You are viewing a plain text version of this content. The canonical link for it is here.
Posted to issues@hive.apache.org by "Stamatis Zampetakis (Jira)" <ji...@apache.org> on 2022/10/19 11:54:00 UTC

[jira] [Resolved] (HIVE-26638) Replace in-house CBO reduce expressions rules with Calcite's built-in classes

     [ https://issues.apache.org/jira/browse/HIVE-26638?page=com.atlassian.jira.plugin.system.issuetabpanels:all-tabpanel ]

Stamatis Zampetakis resolved HIVE-26638.
----------------------------------------
    Fix Version/s: 4.0.0
                   4.0.0-alpha-2
       Resolution: Fixed

Fixed in https://github.com/apache/hive/commit/5a2b42982adeca506daf5bec435dfc51b4522638. Thanks for the review [~kkasa]!

> Replace in-house CBO reduce expressions rules with Calcite's built-in classes
> -----------------------------------------------------------------------------
>
>                 Key: HIVE-26638
>                 URL: https://issues.apache.org/jira/browse/HIVE-26638
>             Project: Hive
>          Issue Type: Improvement
>          Components: CBO
>            Reporter: Stamatis Zampetakis
>            Assignee: Stamatis Zampetakis
>            Priority: Major
>              Labels: pull-request-available
>             Fix For: 4.0.0, 4.0.0-alpha-2
>
>          Time Spent: 20m
>  Remaining Estimate: 0h
>
> The goal of this ticket is to remove Hive specific code in [HiveReduceExpressionsRule|https://github.com/apache/hive/blob/b48c1bf11c4f75ba2c894e4732a96813ddde1414/ql/src/java/org/apache/hadoop/hive/ql/optimizer/calcite/rules/HiveReduceExpressionsRule.java] and use exclusively the respective Calcite classes (i.e., [ReduceExpressionsRule|https://github.com/apache/calcite/blob/2c30a56158cdd351d35725006bc1f76bb6aac75b/core/src/main/java/org/apache/calcite/rel/rules/ReduceExpressionsRule.java]) to reduce maintenance overhead and facilitate code evolution.
> Currently the only difference between in-house (HiveReduceExpressionsRule) and built-in (ReduceExpressionsRule) reduce expressions rules lies in the way we treat the {{Filter}} operator (i.e., FilterReduceExpressionsRule).
> There are four differences when comparing the in-house code with the respective part in Calcite 1.25.0 that are Hive specific.
> +Match nullability when reducing expressions+
> When we reduce filters we always set {{matchNullability}} (last parameter) to false.
> {code:java}
> if (reduceExpressions(filter, expList, predicates, true, false)) {
> {code}
> This means that the original and reduced expression can have a slightly different type in terms of nullability; the original is nullable and the reduced is not nullable.

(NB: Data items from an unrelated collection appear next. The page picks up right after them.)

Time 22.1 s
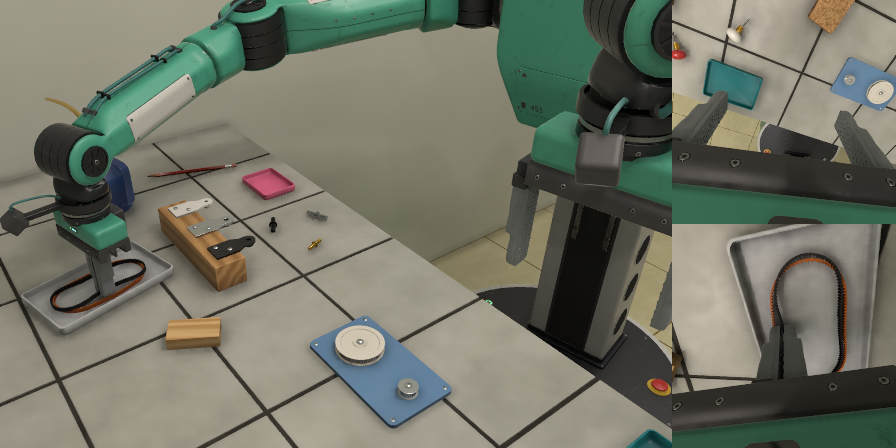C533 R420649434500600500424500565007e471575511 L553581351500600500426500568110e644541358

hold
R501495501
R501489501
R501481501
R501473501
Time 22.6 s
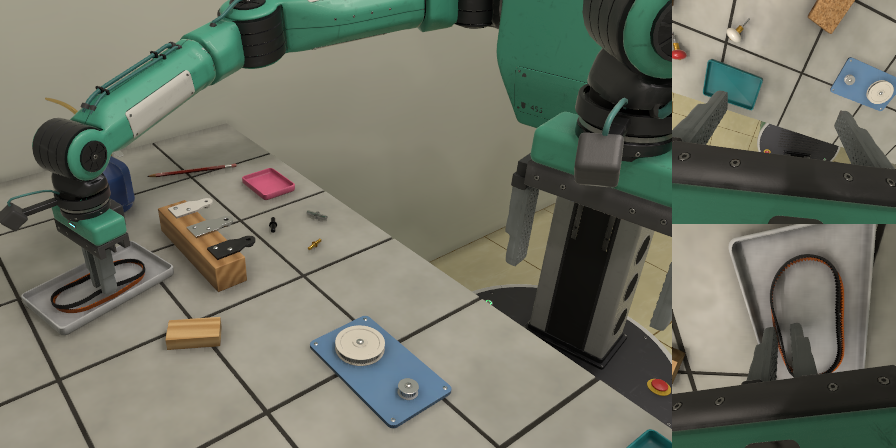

When the value is true the type can be preserved by adding a "nullability" CAST, which is a cast to the same type which differs only to if it is nullable or not.
> Hardcoding {{matchNullability}} to false was done as part of the upgrade in Calcite 1.15.0 (HIVE-18068) where the behavior of the rule became configurable (CALCITE-2041).
> +Remove nullability cast explicitly+
> When the expression is reduced we try to remove the nullability cast; if there is one.
> {code:java}
> if (RexUtil.isNullabilityCast(filter.getCluster().getTypeFactory(), newConditionExp)) {
> 	newConditionExp = ((RexCall) newConditionExp).getOperands().get(0);
> }
> {code}
> The code was added as part of the upgrade to Calcite 1.10.0 (HIVE-13316). However, the code is redundant as of HIVE-18068; setting {{matchNullability}} to {{false}} no longer generates nullability casts during the reduction.
> +Avoid creating filters with condition of type NULL+
> {code:java}
> if(newConditionExp.getType().getSqlTypeName() == SqlTypeName.NULL) {
> 	newConditionExp = call.builder().cast(newConditionExp, SqlTypeName.BOOLEAN);
> }
> {code}
> Hive tries to cast such expressions to BOOLEAN to avoid the weird (and possibly problematic) situation of having a condition with NULL type.
> In Calcite, there is specific code for detecting if the new condition is the NULL literal (with NULL type) and if that's the case it turns the relation to empty.
> {code:java}
> } else if (newConditionExp instanceof RexLiteral
>   || RexUtil.isNullLiteral(newConditionExp, true)) {
> call.transformTo(createEmptyRelOrEquivalent(call, filter));
> {code}
> Due to that the Hive specific code is redundant if the Calcite rule is used.
> +Bail out when input to reduceNotNullableFilter is not a RexCall+
> {code:java}
> if (!(rexCall.getOperands().get(0) instanceof RexCall)) {
>       // If child is not a RexCall instance, we can bail out
>       return;
> }
> {code}
> The code was added as part of the upgrade to Calcite 1.10.0 (HIVE-13316) but it does not add any functional value.
> The instanceof check is redundant since the code in reduceNotNullableFilter [is a noop|https://github.com/apache/hive/blob/6e8fc53fb68898d1a404435859cea5bbc79200a4/ql/src/java/org/apache/hadoop/hive/ql/optimizer/calcite/rules/HiveReduceExpressionsRule.java#L228] when the expression/call is not one of the following: IS_NULL, IS_UNKNOWN, IS_NOT_NULL, which are all rex calls.
> +Summary+
> All of the Hive specific changes mentioned previously can be safely replaced by appropriate uses of the Calcite APIs without affecting the behavior of CBO.



--
This message was sent by Atlassian Jira
(v8.20.10#820010)